Correct option is D
Proton-Decoupled 13C NMR provides a spectrum where signals from 13C nuclei appear without splitting due to attached protons. This simplifies the spectrum and aids in identifying unique carbon environments. In proton-decoupled 13C NMR, the signal intensities vary for several reasons.
Nuclear Overhauser Effect (NOE): When we obtain a proton-decoupled 13C spectrum, the intensities of many of the carbon resonances increase significantly above those observed in a proton-coupled experiment. Carbon atoms with hydrogen atoms directly attached are enhanced the most, and the enhancement increases (but not always linearly) as more hydrogens are attached. This effect is known as the Nuclear Overhauser effect, and the degree of increase in the signal is called the Nuclear Overhauser enhancement (NOE).
Additionally, different carbons have varying relaxation times (T1), impacting the time it takes for nuclei to return to equilibrium after excitation. These factors cause inconsistencies in the observed signal intensity, making integration unreliable for quantifying carbon atoms.

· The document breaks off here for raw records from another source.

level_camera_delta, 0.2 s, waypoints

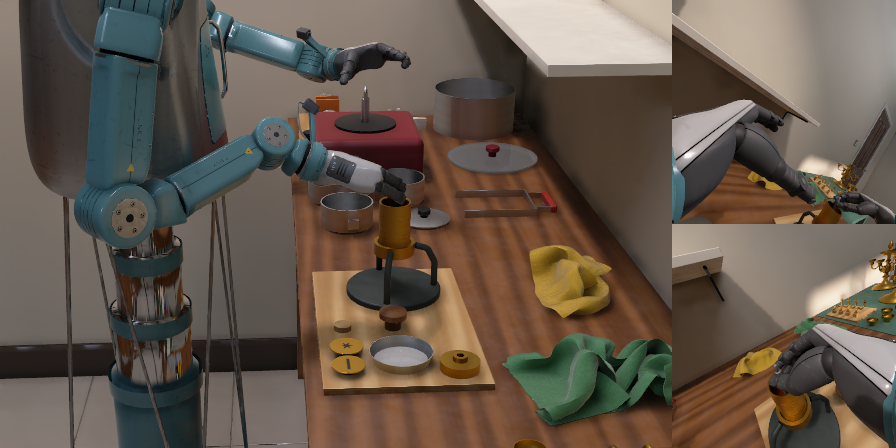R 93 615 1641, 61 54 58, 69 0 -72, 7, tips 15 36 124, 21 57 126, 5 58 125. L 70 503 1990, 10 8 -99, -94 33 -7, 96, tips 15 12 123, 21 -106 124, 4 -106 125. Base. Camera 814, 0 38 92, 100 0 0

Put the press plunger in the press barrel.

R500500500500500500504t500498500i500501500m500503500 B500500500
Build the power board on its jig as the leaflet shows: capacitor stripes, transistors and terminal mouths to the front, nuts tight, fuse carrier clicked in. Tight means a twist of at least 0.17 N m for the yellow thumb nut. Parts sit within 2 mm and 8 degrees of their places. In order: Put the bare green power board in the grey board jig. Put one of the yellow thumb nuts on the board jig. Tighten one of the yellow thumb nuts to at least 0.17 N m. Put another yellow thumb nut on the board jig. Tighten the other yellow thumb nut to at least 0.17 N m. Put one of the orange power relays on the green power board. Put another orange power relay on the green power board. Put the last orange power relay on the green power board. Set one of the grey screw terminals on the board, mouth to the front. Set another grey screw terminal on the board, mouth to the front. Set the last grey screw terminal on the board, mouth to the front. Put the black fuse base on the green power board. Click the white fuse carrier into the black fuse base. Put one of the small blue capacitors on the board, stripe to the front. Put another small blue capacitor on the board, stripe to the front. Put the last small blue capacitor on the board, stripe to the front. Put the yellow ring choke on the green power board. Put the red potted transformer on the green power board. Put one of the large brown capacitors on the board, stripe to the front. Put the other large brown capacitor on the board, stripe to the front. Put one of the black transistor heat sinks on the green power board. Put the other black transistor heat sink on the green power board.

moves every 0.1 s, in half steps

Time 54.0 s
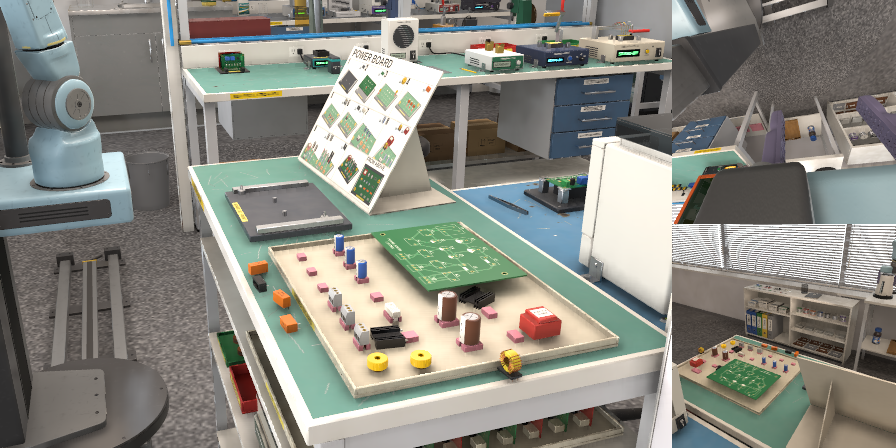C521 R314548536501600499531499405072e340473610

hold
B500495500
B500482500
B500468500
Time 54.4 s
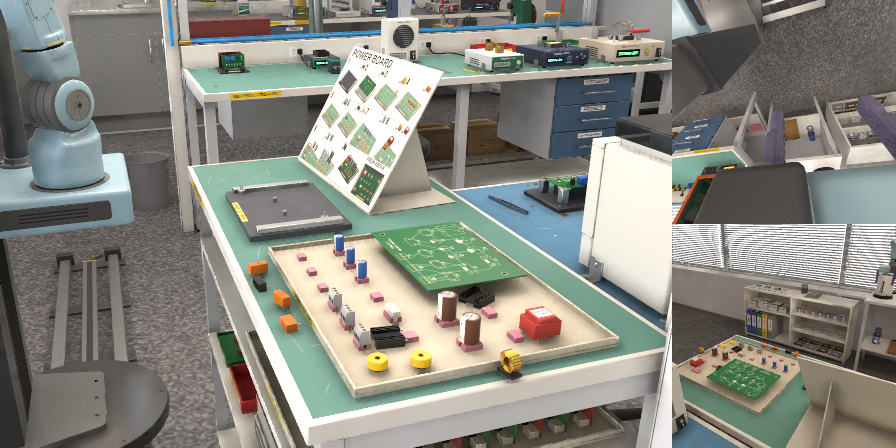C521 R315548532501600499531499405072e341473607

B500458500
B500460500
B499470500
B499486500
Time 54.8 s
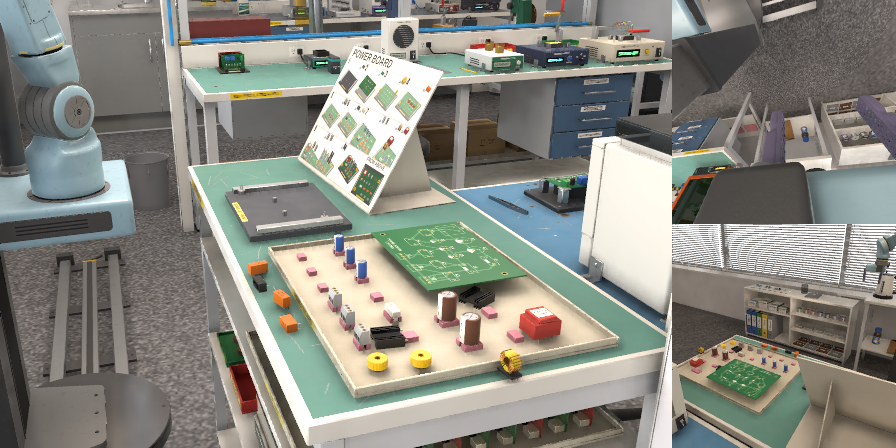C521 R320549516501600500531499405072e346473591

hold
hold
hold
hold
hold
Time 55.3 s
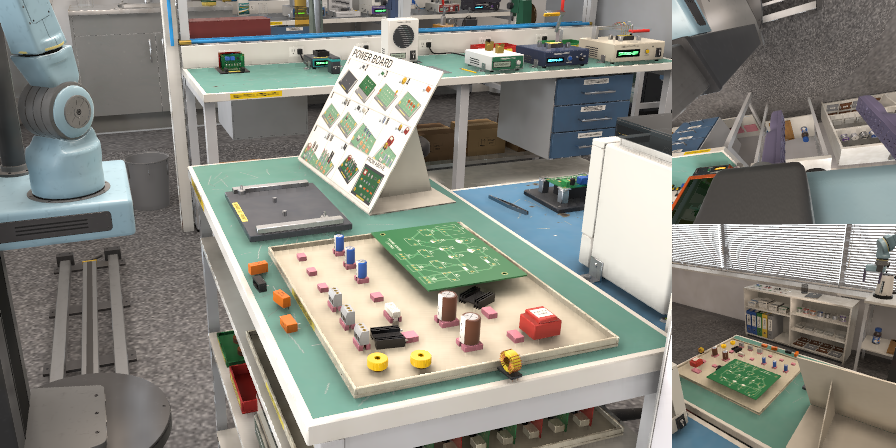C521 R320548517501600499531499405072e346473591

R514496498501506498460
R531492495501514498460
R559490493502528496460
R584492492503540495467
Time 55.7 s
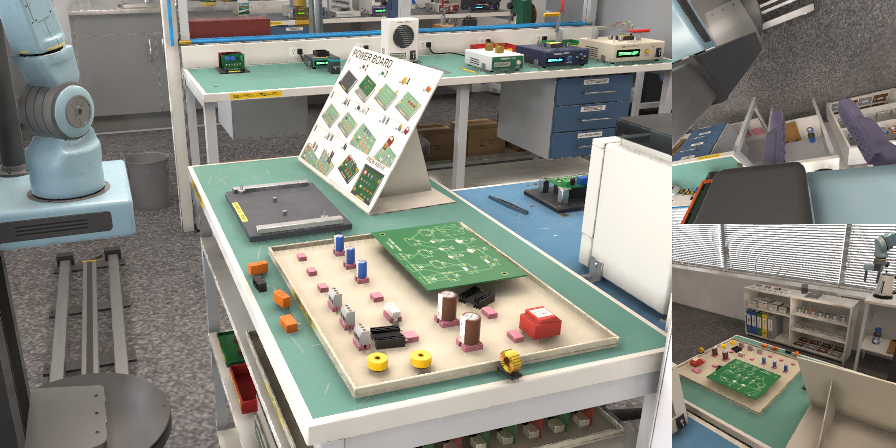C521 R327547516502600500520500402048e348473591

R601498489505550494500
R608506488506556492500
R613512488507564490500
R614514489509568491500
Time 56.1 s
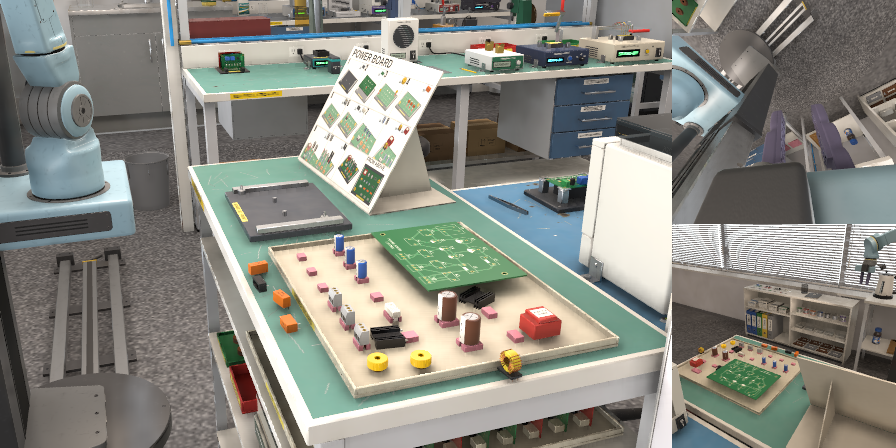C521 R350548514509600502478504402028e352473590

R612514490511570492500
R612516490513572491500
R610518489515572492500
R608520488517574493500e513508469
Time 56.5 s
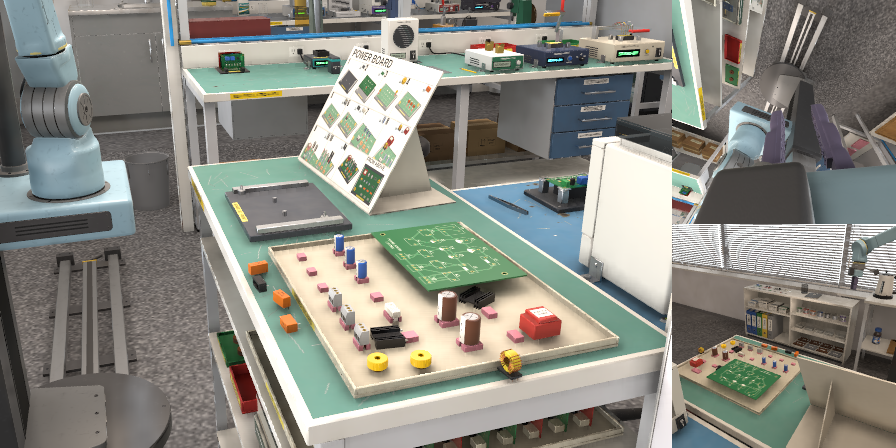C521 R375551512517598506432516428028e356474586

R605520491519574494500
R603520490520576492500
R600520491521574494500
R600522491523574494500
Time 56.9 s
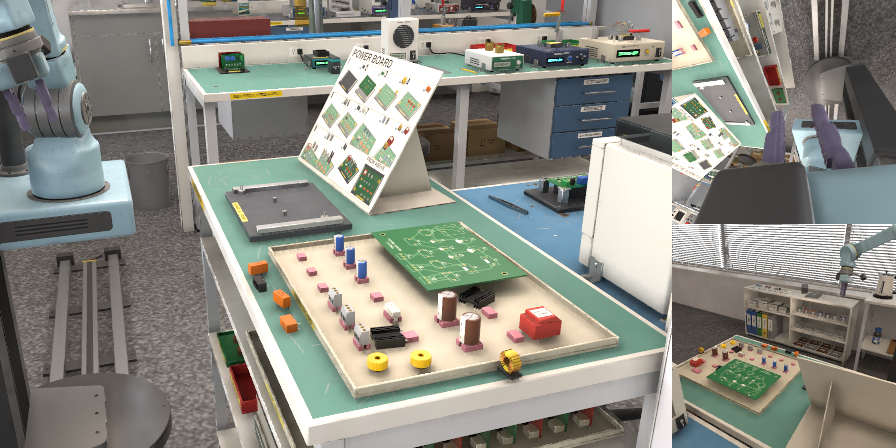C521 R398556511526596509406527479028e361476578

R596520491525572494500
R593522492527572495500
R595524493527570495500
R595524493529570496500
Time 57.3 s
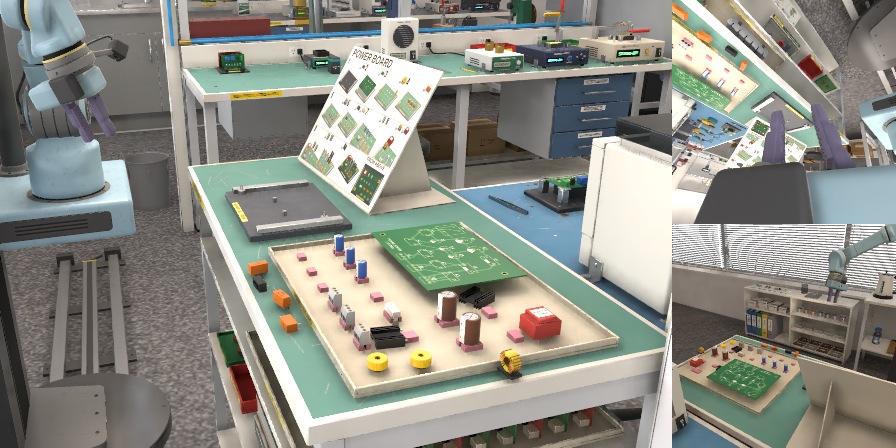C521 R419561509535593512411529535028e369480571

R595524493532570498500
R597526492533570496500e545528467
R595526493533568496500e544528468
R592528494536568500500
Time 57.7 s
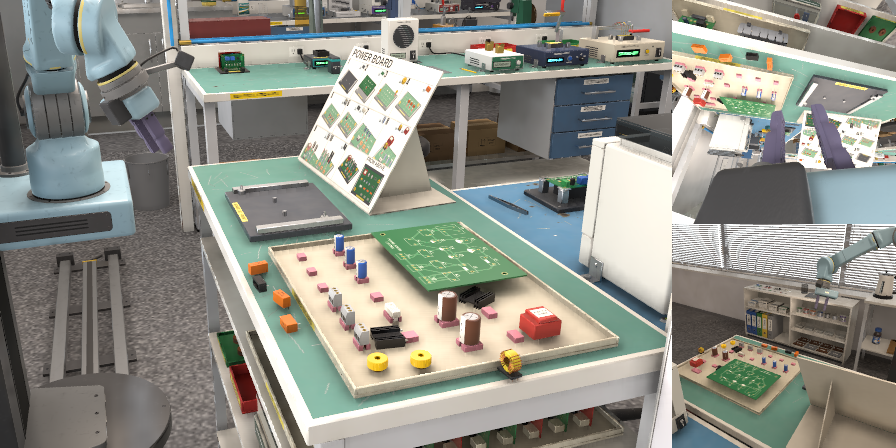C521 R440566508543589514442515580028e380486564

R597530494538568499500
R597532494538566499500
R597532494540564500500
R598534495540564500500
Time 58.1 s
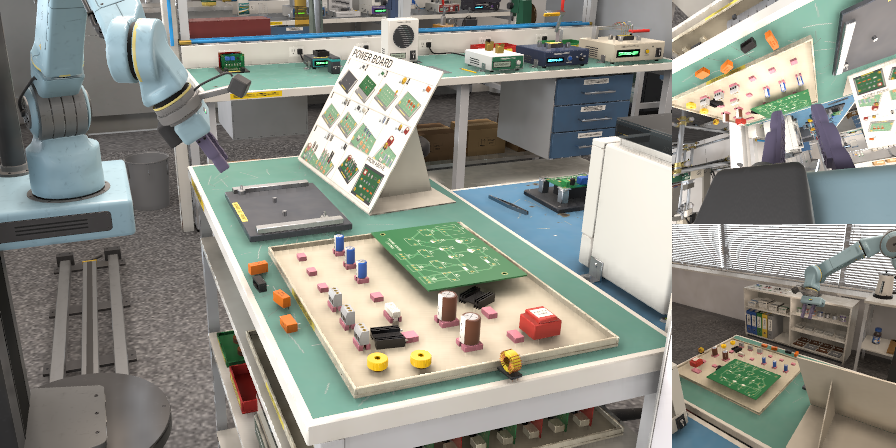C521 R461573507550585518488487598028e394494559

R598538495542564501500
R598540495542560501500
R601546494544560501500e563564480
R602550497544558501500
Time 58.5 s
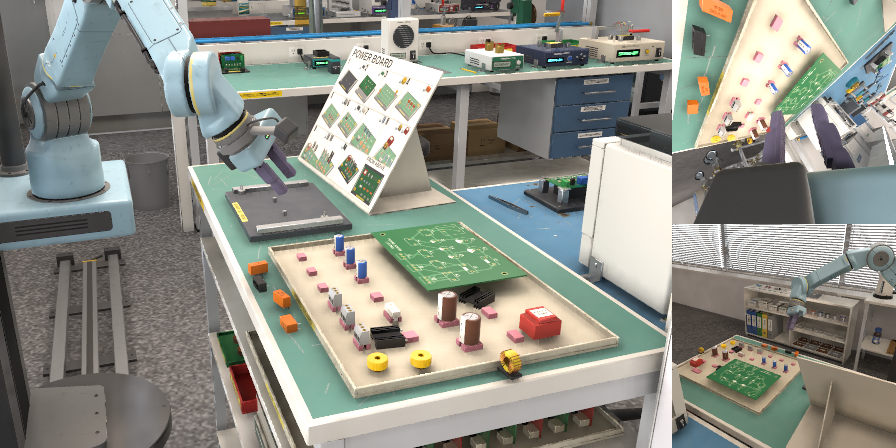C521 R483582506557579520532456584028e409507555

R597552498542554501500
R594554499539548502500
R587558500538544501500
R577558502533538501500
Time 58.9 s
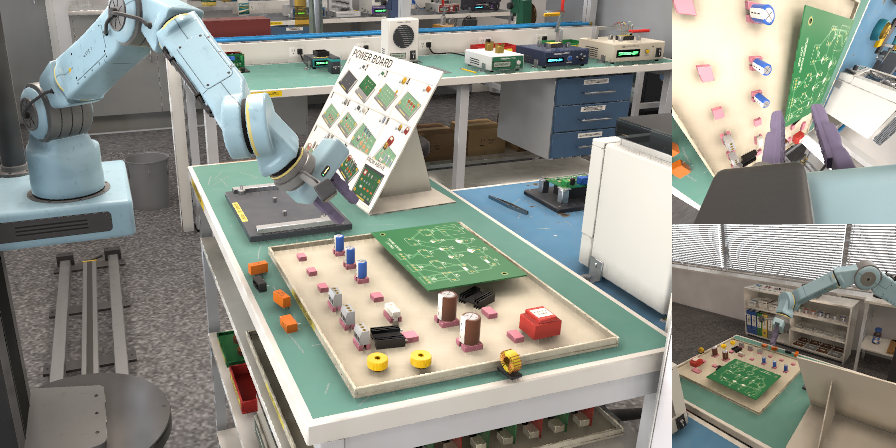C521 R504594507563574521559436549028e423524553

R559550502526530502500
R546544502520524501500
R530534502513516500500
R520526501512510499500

Poor isotopic abundance of 13C (1.1%) affects the overall signal strength but does not affect relative intensities in the same way as NOE and relaxation differences do.
Information Booster:
The Nuclear Overhauser effect is general, showing up when one of two different types of atoms is irradiated while the NMR spectrum of the other type is determined. If the absorption intensities of the observed (i.e., nonirradiated) atom change, enhancement has occurred. The effect can be either positive or negative, depending on which atom types are involved. In the case of 13C interacting with 1H, the effect is positive; irradiating the hydrogens increases the intensities of the carbon signals. Relaxation involves two main processes: longitudinal (T1) and transverse (T2). Different carbons relax at different rates depending on their environment, bond structures, and local dynamics, affecting signal intensities.